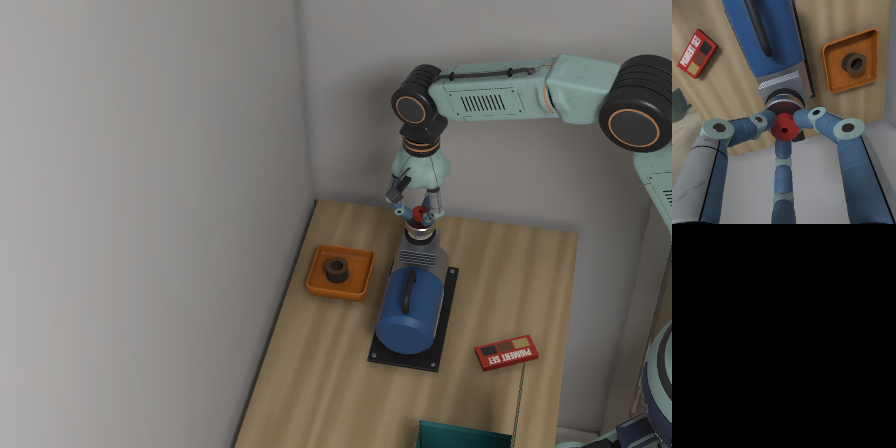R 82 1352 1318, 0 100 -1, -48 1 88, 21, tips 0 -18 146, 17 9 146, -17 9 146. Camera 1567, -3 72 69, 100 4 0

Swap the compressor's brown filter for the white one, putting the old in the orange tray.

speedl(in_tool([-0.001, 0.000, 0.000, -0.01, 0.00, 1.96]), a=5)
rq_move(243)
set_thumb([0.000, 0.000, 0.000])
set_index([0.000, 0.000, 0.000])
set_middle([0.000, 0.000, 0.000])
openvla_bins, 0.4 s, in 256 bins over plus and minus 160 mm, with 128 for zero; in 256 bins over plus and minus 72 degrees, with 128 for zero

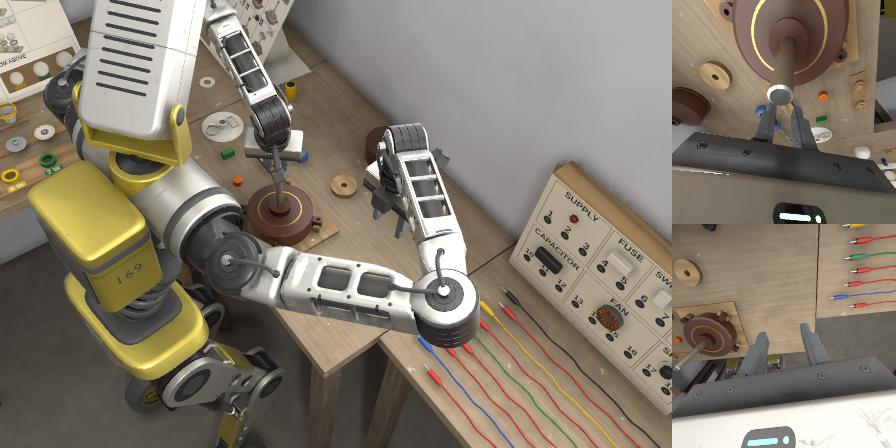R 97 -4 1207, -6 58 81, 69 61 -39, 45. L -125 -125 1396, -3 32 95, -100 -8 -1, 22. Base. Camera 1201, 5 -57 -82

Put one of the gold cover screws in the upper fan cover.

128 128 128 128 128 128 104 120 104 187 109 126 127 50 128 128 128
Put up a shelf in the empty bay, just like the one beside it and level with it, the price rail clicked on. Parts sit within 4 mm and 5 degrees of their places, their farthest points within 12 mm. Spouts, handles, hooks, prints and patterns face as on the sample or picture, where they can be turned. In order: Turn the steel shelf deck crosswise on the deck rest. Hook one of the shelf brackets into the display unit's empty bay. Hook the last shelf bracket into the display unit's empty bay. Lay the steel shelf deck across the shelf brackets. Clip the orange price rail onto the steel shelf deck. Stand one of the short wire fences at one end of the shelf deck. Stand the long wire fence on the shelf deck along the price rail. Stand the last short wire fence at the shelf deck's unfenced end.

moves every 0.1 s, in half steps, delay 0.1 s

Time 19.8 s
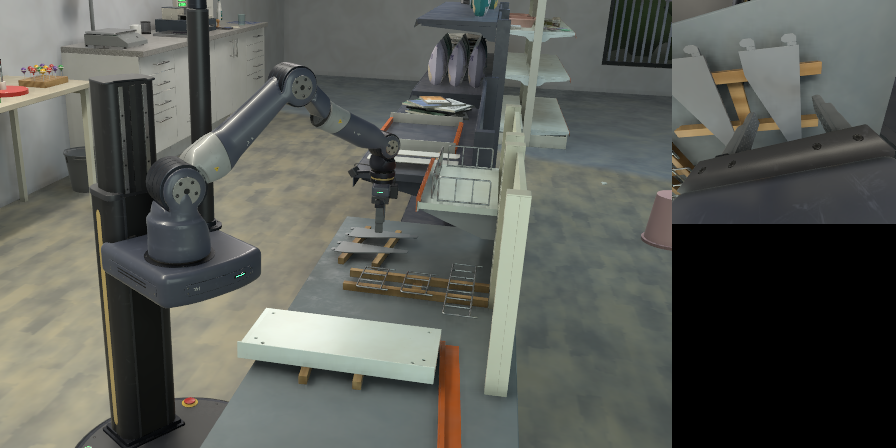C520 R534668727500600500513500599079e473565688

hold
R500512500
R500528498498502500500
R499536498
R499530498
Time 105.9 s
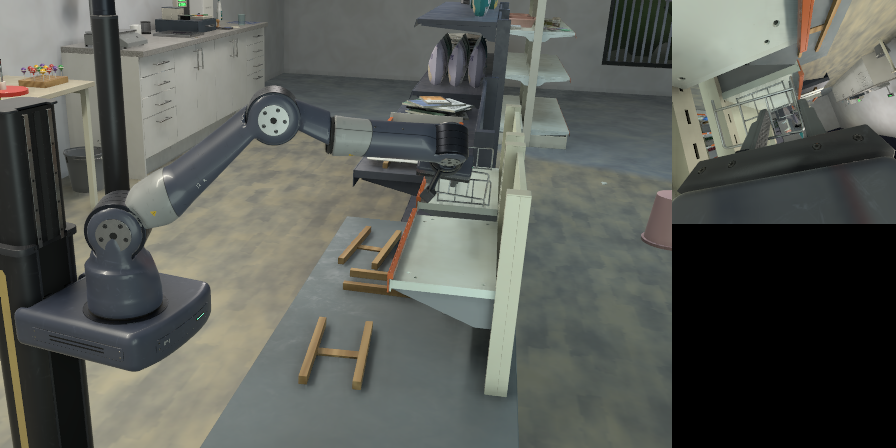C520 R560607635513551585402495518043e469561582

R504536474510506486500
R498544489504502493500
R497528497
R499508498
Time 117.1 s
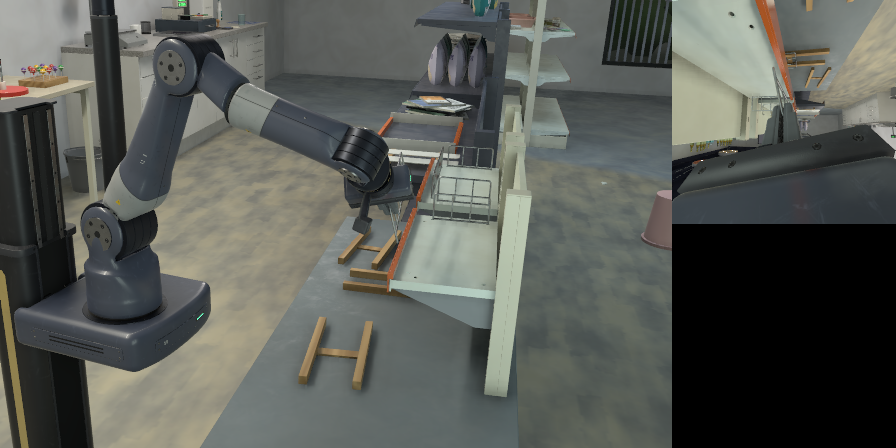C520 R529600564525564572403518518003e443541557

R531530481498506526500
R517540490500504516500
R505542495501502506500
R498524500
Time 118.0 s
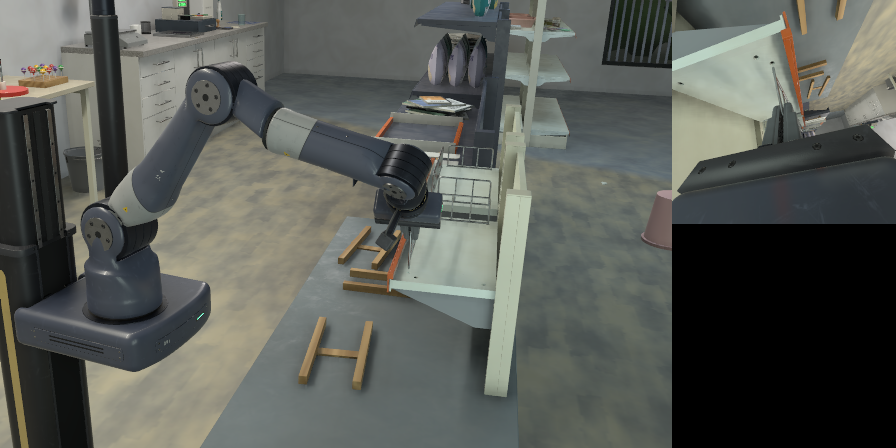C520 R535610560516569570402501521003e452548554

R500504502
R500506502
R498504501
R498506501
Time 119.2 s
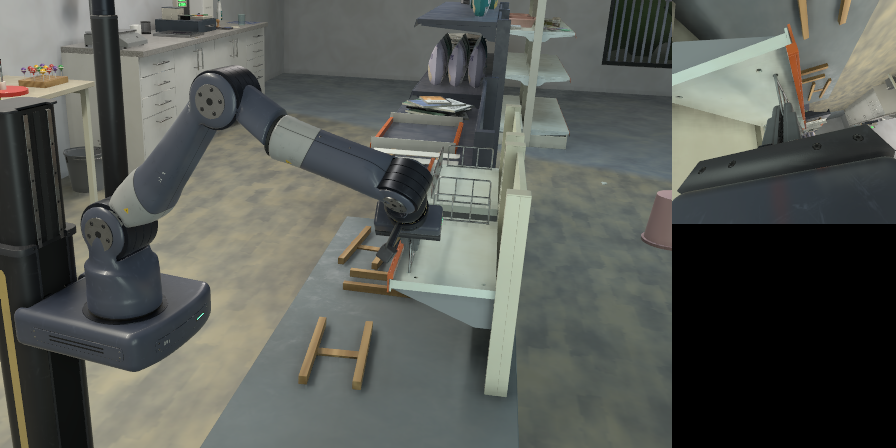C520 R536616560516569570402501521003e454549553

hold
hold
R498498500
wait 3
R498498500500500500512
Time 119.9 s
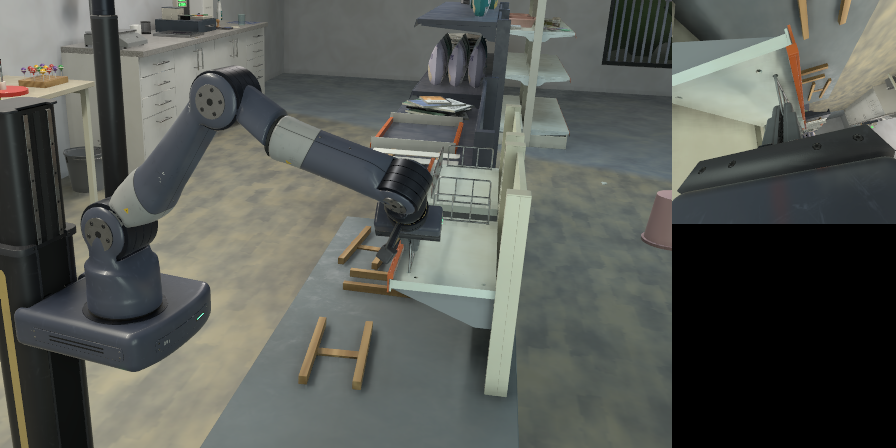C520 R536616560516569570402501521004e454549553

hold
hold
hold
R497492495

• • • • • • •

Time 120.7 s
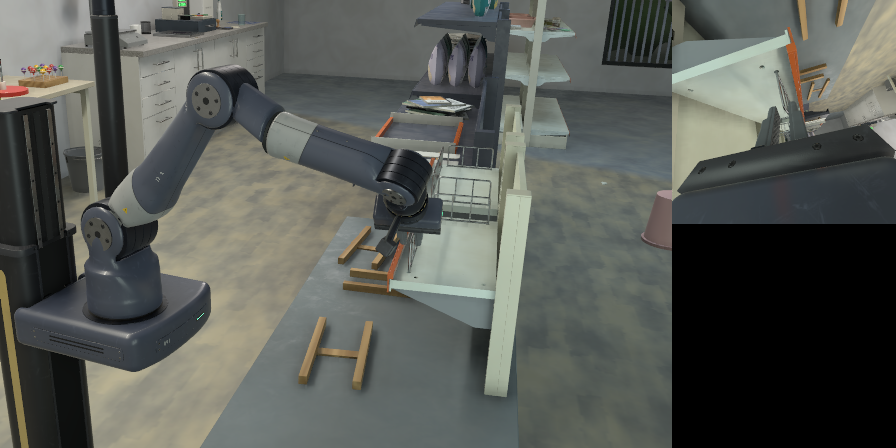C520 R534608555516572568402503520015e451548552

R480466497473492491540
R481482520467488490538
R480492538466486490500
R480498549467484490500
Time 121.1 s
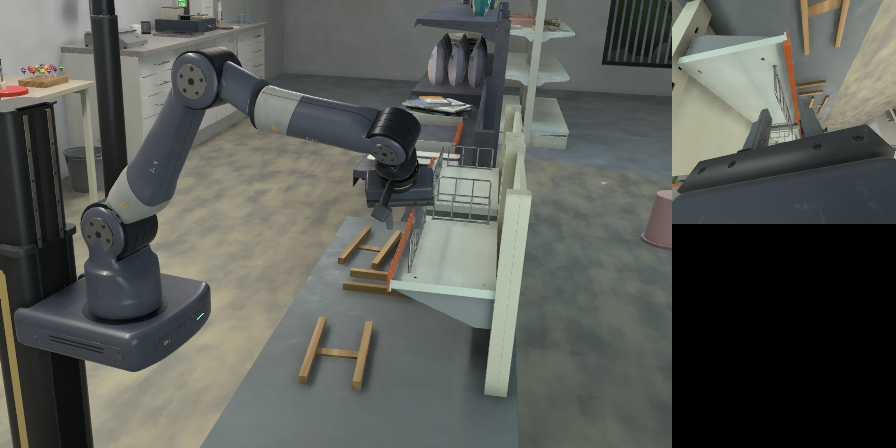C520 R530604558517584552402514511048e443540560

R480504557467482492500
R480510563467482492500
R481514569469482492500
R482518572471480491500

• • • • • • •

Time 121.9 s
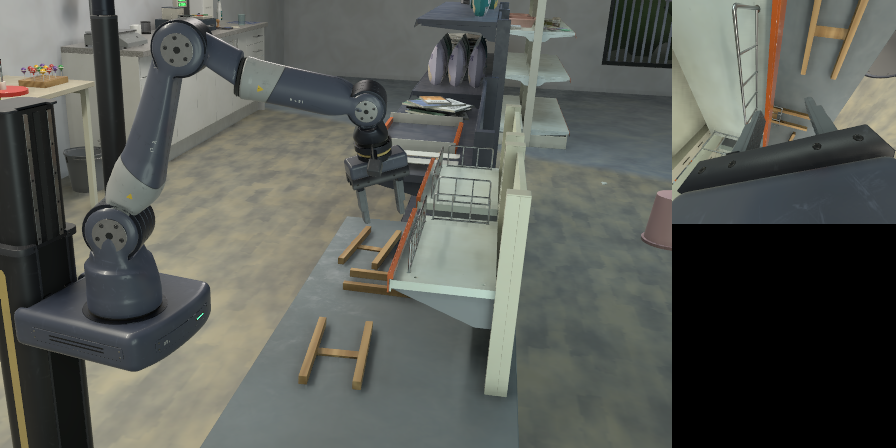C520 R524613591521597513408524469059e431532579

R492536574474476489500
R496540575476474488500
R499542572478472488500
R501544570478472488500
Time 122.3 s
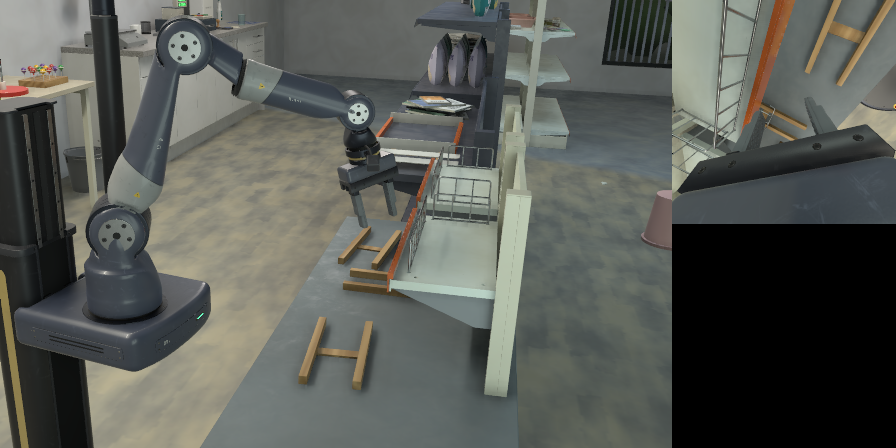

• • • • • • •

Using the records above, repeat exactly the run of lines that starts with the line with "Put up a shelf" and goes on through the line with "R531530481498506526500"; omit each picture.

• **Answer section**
Put up a shelf in the empty bay, just like the one beside it and level with it, the price rail clicked on. Parts sit within 4 mm and 5 degrees of their places, their farthest points within 12 mm. Spouts, handles, hooks, prints and patterns face as on the sample or picture, where they can be turned. In order: Turn the steel shelf deck crosswise on the deck rest. Hook one of the shelf brackets into the display unit's empty bay. Hook the last shelf bracket into the display unit's empty bay. Lay the steel shelf deck across the shelf brackets. Clip the orange price rail onto the steel shelf deck. Stand one of the short wire fences at one end of the shelf deck. Stand the long wire fence on the shelf deck along the price rail. Stand the last short wire fence at the shelf deck's unfenced end.

moves every 0.1 s, in half steps, delay 0.1 s

Time 19.8 s
C520 R534668727500600500513500599079e473565688

hold
R500512500
R500528498498502500500
R499536498
R499530498
Time 105.9 s
C520 R560607635513551585402495518043e469561582

R504536474510506486500
R498544489504502493500
R497528497
R499508498
Time 117.1 s
C520 R529600564525564572403518518003e443541557

R531530481498506526500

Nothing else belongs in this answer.